A. I have a bachelor of science in chemical engineering from Iowa State University. Iowa State offers an alternating cooperative education program where students can experience working in industry during their school curriculum. This allows students to try out different career options before they graduate. It takes a year longer to graduate, but the advantage of knowing the kind of work you enjoy far outweighs the extra school year.
Q. What are the most important professional qualities for chemical engineers?
A. I think the most important professional qualities for a chemical engineer are the same as for any other profession. You need to be able to learn quickly, because the world is continuously changing and work demands change frequently. You need to be able to demonstrate the ability to get results even under difficult conditions. You need to be resilient under pressure. And you need to be able to network with a large and diverse population in the workforce.
Q. What advice would you give to high school students who are interested in this career?

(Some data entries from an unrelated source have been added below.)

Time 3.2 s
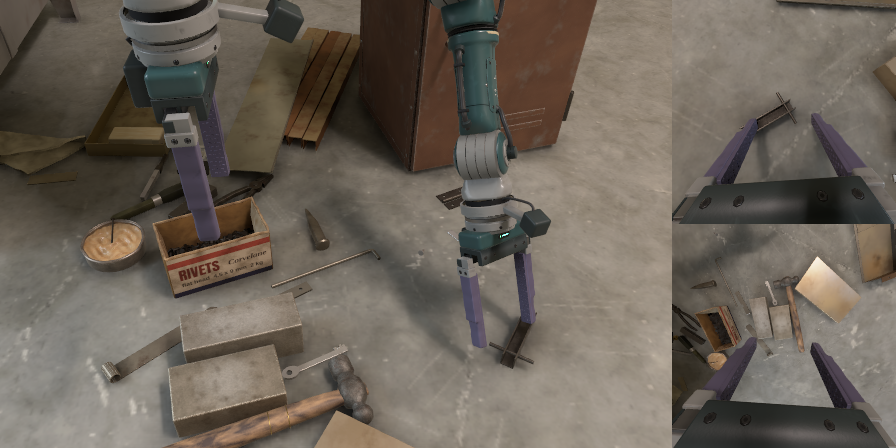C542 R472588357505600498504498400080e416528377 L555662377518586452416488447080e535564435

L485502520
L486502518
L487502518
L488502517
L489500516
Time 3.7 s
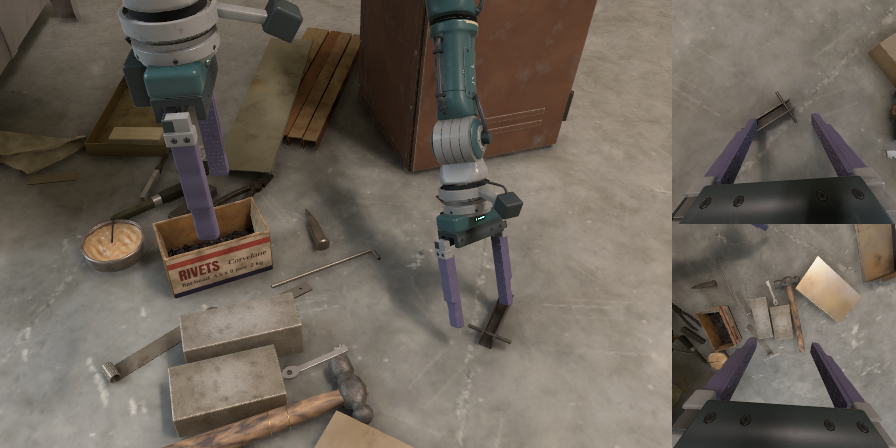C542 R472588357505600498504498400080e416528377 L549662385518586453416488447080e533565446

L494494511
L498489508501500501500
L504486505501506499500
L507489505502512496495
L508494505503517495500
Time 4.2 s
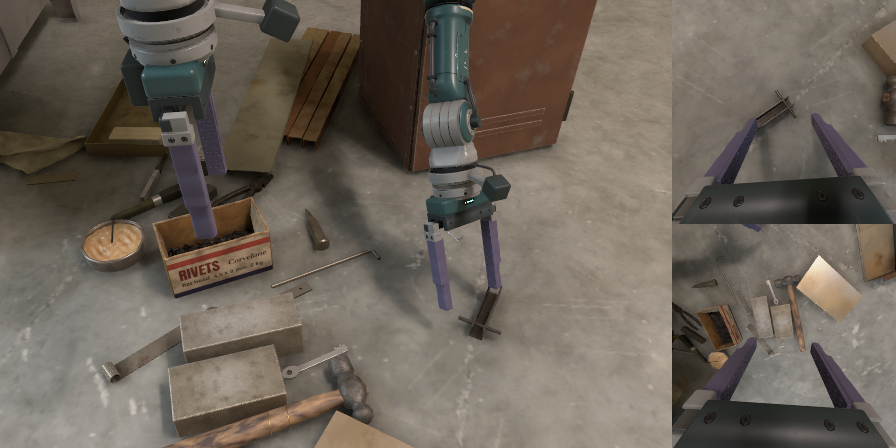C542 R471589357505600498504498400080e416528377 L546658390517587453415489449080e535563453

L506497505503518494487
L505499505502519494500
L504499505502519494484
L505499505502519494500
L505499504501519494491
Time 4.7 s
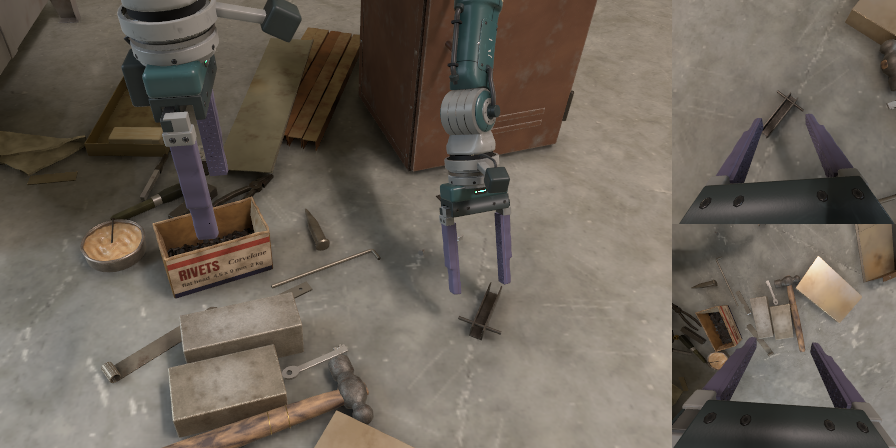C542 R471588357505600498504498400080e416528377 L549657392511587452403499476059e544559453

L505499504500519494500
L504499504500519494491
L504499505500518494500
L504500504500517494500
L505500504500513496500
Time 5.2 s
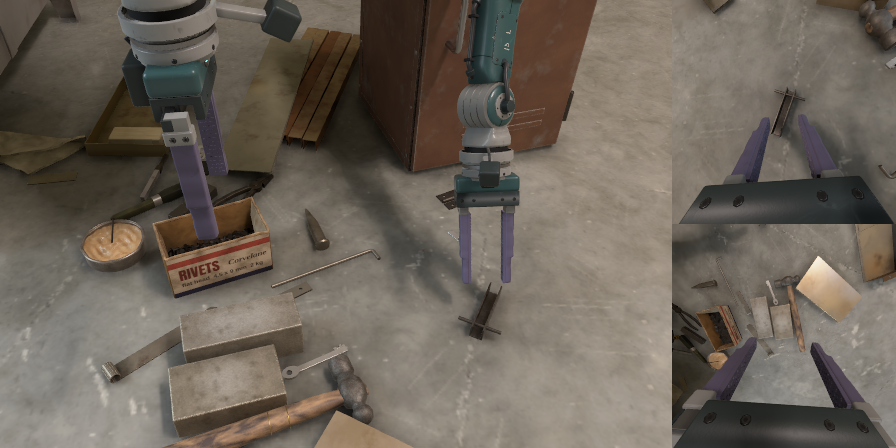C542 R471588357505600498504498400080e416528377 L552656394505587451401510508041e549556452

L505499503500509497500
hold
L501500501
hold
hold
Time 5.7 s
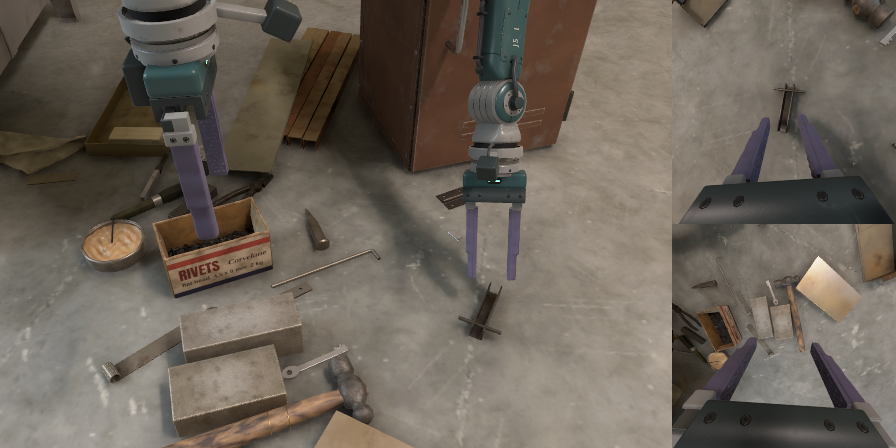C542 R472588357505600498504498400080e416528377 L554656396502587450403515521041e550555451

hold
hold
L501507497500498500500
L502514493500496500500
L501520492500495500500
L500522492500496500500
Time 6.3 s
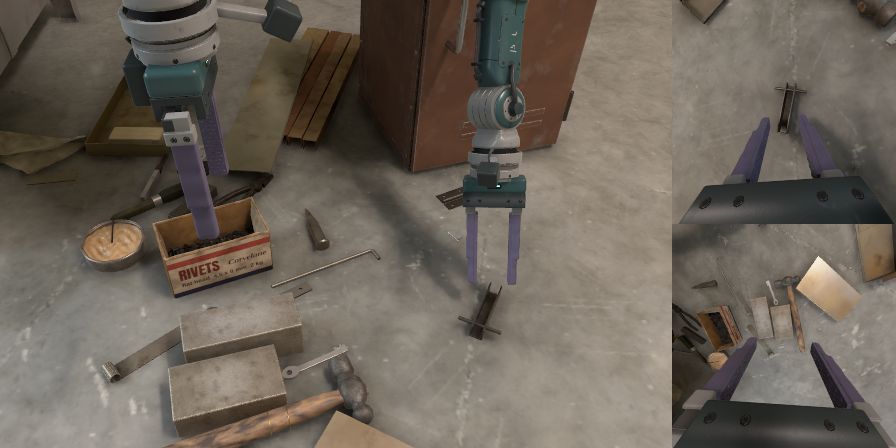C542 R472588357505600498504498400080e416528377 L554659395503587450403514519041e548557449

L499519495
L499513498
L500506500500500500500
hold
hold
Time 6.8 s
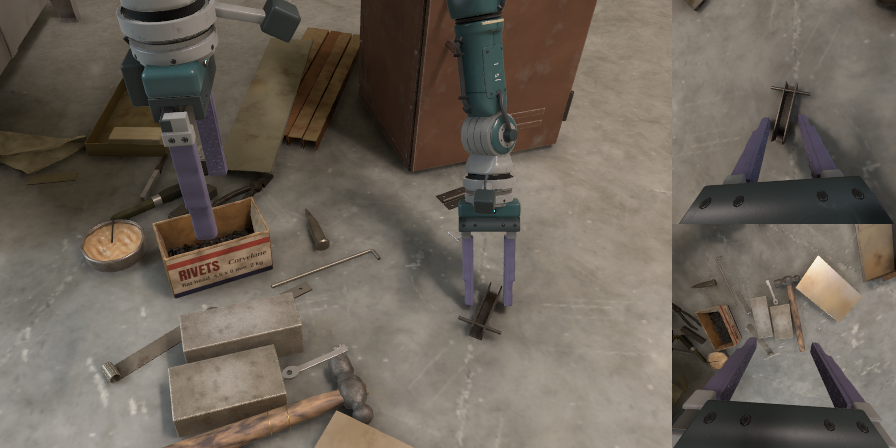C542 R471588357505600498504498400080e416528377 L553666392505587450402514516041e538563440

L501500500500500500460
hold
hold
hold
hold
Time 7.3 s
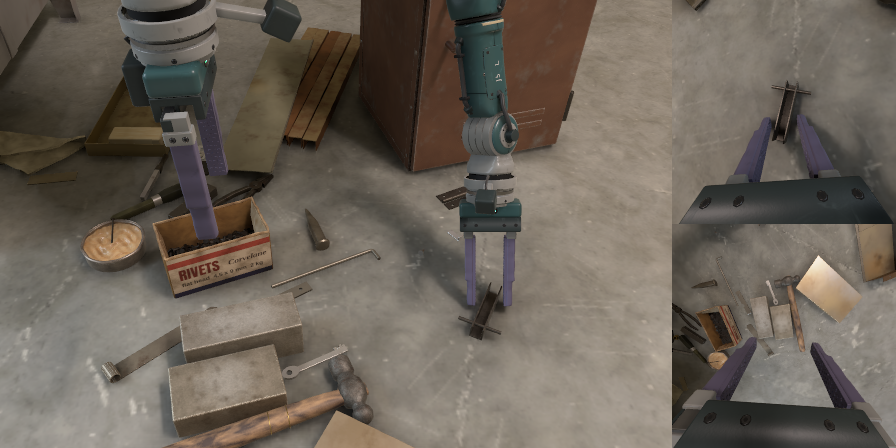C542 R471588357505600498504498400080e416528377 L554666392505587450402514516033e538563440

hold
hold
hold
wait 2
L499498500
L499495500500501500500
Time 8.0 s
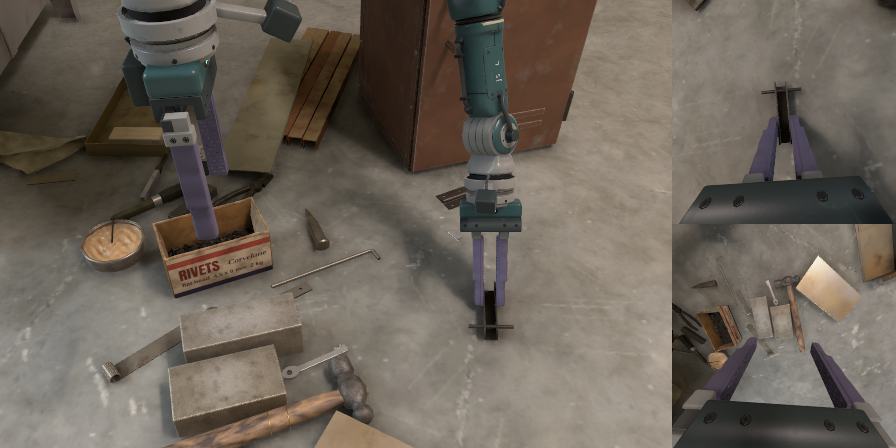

A. High school and college students should get involved in as many different kinds of sports, clubs, and classes as they can to discover for themselves what they are good at, and what they enjoy. This will help them choose a career that aligns their personal values with their work environment. If a student is interested in chemical engineering, they should talk to someone who is currently practicing this profession, or ask to shadow them for a day to see what a typical day is like. They could also visit career fairs, typically offered to high school and college students, and talk to companies that hire chemical engineers. They can also use Google [ other search engines] and check out what information is available online. Most companies have job links that describe their company and the jobs available.